Feature films from different periods in time show architecture and cities in use and in motion, and yet preserved from the change the actual passing of time brings; what is now old or outdated in cities, or no longer present, was once new and often understood as a harbinger of the future.
This project analyses the way new architectural settings are presented in feature films from the 1970s and 80s.
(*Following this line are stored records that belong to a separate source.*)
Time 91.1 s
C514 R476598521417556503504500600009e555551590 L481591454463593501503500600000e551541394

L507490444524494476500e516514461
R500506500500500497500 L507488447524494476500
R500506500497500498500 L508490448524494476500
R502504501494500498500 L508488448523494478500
The choice of these decades is strategic: they represent a period of time when both architecture and feature films were experimenting with their respective forms, and they are also decades which have become newly historical.
The project pairs a single film with an urban thematic redolent of architecture’s historical promise, whether utopian, banal or malevolent: Francis Ford Coppola’s The Conversation (1974) is discussed in terms of surveillance and the seemingly malign presence of John Portman’s Embarcadero Centre in San Francisco; Philip Noyce’s Heatwave (1982) analyses the appearance of a utopian megastructural scheme amid the upheavals of urban renewal and heritage protection in Sydney; and, in research conducted with Kenny Cupers, Eric Rohmer’s L’Ami de Mon Amie (1987) is the occasion for a reflection on the promise of French post-war planning, as its characters inhabit the newly-completed New Town of Cergy-Pontoise on the periphery of Paris.
The research has been disseminated in AA Files (nos. 71 & 74) and the edited collection Breaking and Entering (McGill Queens University Press, 2015).